Did implement below code in Java,simple and fast /** * Binary Search using Recursion * @author asharda * */ public class BinSearch {
/**
* Simplistic BInary Search using Recursion
* @param arr
* @param low
* @param high
* @param num
* @return int
*/
public int binSearch(int []arr,int low,int high,int num)
{
int mid=low+high/2;
if(num >arr[high] || num <arr[low])
{
return -1;
}
while(low<high)
{
if(num==arr[mid])
{
return mid;
}
else if(num<arr[mid])
{
return binSearch(arr,low,high-1, num);
}
else if(num>arr[mid])
{
return binSearch(arr,low+1,high, num);
}
}//end of while
return -1;
}
public static void main(String args[])
{
int arr[]= {2,4,6,8,10};
BinSearch s=new BinSearch();
int n=s.binSearch(arr, 0, arr.length-1, 10);
String result= n>1?"Number found at "+n:"Number not found";
System.out.println(result);
}
}
s/int mid=low+high/2;/int mid=(low+high)/2;/ s/return binSearch(arr,low,high-1, num);/return binSearch(arr,low,mid-1, num);/ s/return binSearch(arr,low+1,high, num);/return binSearch(arr,mid+1,high, num);/ –
Keratin
Here is simple solution in python programming language:
def bin(search, h, l):
mid = (h+l)//2
if m[mid] == search:
return mid
else:
if l == h:
return -1
elif search > m[mid]:
l = mid+1
return bin(search, h, l)
elif search < m[mid]:
h = mid-1
return bin(search, h, l)
m = [1,2,3,4,5,6,7,8]
tot = len(m)
print(bin(10, len(m)-1, 0))
Here is the process :
- get mid point
- if mid point == search return mid point
- else if higher and lower points are same then return -1
- if search value is greater than mid point then make mid point+1 as lower value
- if search value is less than mid point then make mid point-1 as higher value
short loop for binary search:
function search( nums, target){
for(let mid,look,p=[0,,nums.length-1]; p[0]<=p[2]; p[look+1]=mid-look){
mid = (p[0] + p[2])>>>1
look = Math.sign(nums[mid]-target)
if(!look)
return mid
}
return -1
}
idea is replacing:
if(nums[mid]==target)
return mid
else if(nums[mid]>target)
right = mid - 1
else //here must nums[mid]<target
left = mid + 1
with more tacit(and possible less computation hungry) if observe former is equal:
switch(dir=Math.sign(nums[mid]-target)){
case -1: left = mid - dir;break;
case 0: return mid
case 1: right = mid - dir;break;
}
so if left,mid,right vars situated sequentially we can address to all of them throw &mid[-1,0,1 respectively] in C pointer sense :
dir=Math.sign(nums[mid]-target)
&mid[dir] = mid - dir
now we get body of loop so we can construct binary search:
while(dir && left <= right){
mid = (left + right)>>>2
dir=Math.sign(nums[mid]-target)
&mid[dir] = mid - dir
}
after while we just:
return [dir,mid]
with semantic that
for dir == -1 then nums[mid]<target<nums[mid+1] // if nums[mid+1 ] in start seaching domain
for dir == 0 then mid is place of target in array
for dir == 1 then nums[mid-1]<target<nums[mid] // if nums[mid-1 ] in start seaching domain
so in some more human pseudocode javascript function equivalent:
function search( nums, target){
let dir=!0,[left, mid, right]=[0, , nums.length-1]

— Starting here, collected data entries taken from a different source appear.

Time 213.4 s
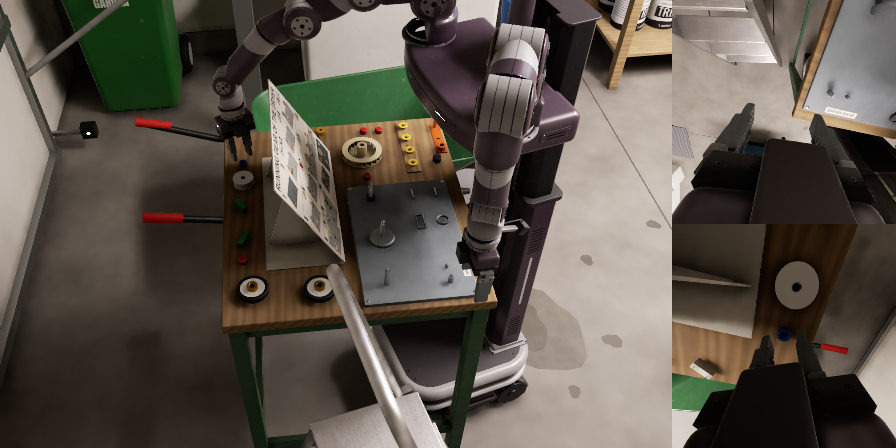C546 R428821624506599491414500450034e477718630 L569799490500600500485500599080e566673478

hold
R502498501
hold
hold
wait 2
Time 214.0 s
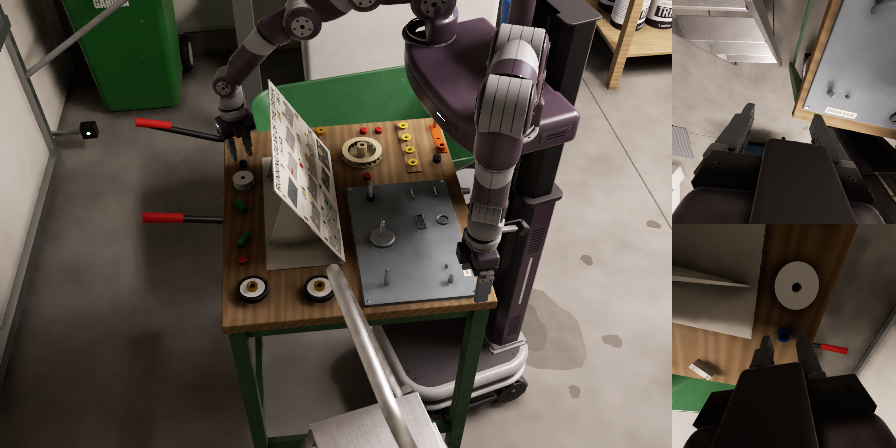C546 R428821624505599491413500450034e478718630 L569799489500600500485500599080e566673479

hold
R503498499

while(dir && left <=right){
mid = (left + right)>>>1
dir = Math.sign(nums[mid]-target)
&mid[dir]=mid - dir
}
return [dir, mid]
}
for js sintax we need use q={'-1':0,1:nums.length-1} where left name for q[-1], mid for q[0] and right for q[1] or for q for all 3 is q[dir]
or the same for array indexing from 0:
we can use p=[0,,nums.length-1] where left is nikname for p[0], mid for p[1] and right for p[2] which is for all 3 of them is p[1+dir]
. :)
Thank you for contributing an answer. Would you kindly edit your answer to to include an explanation of your code? That will help future readers better understand what is going on, and especially those members of the community who are new to the language and struggling to understand the concepts. –
Nicholle
Assuming the array is sorted, here is a Pythonic answer with O(log n) runtime complexity:
def binary_search(nums: List[int], target: int) -> int:
n = len(nums) - 1
left = 0
right = n
while left <= right:
mid = left + (right - left) // 2
if target == nums[mid]:
return mid
elif target < nums[mid]:
right = mid - 1
else:
left = mid + 1
return -1
Note that the array neeed to be sorted!
I think this is a simple one, using just value to look for and the array.
Recursive:
def bin_search(value, arr):
hlf = len(arr)//2
if len(arr) > 1:
if value == arr[hlf]:
return True
elif value < arr[hlf]:
return bin_search(value,arr[0:hlf])
elif value > arr[hlf]:
return bin_search(value,arr[hlf:])
if len(arr) == 1:
return value == arr[hlf]
Iterative:
def bin_search_iter(arr,value):
found = False
for i in range(arr[0],arr[len(arr)//2]):
found = value == arr[0] or value == arr[len(arr)//2]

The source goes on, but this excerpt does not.